Drug dissolution testing is an important and critical technique for developing and evaluating the quality of a drug product based on its release characteristics in vivo i.e., in the human GI tract, in particular the small intestine.

Often dissolution studies are conducted using paddle and basket apparatuses. However, testing using these apparatuses has shown significant frustrations in obtaining relevant results with acceptable variability (reproducibility).
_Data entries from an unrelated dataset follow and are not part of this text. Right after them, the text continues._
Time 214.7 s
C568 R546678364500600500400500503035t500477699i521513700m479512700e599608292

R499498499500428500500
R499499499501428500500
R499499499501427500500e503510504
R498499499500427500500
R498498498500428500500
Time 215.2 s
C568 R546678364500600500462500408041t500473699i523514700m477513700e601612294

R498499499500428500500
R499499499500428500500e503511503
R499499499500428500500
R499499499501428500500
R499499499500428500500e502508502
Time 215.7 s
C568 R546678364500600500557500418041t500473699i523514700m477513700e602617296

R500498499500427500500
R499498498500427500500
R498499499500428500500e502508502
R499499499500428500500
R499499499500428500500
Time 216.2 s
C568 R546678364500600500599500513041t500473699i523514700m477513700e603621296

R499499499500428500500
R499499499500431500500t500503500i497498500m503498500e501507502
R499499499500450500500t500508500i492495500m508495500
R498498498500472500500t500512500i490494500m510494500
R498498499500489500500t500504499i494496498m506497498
 Significant literature is available describing the flaws of these two apparatuses. One such flaws is that, although generally assumed, these apparatuses have never been validated for their intended purpose i.e., obtaining relevant and reproducible results.

 Even though these flaws are generally recognized, these apparatuses are in use as a “tradition” because these are the ones most commonly suggested and employed in the past. Another reason of their continued use is an apparent and unfortunate twist in the objective of the dissolution testing. That is, rather than evaluating dissolution characteristics of a product, it is often suggested to establish the experimental conditions that show the desired dissolution characteristics. Thus, there is a large waste of human and financial recourses in developing drug and product dependent procedures.

 The practice of obtaining or showing the desired and product dependent dissolution results has no purpose other than rationalizing the continued use of paddle and basket apparatuses.

 To conduct appropriate dissolution studies, one needs to focus on the true objective of the testing i.e., to observe drug dissolution/release characteristics of a product in vivo. With this objective things will start to fall in place. This will allow the analyst to use more efficient apparatuses and simple experimental conditions to obtain useful results.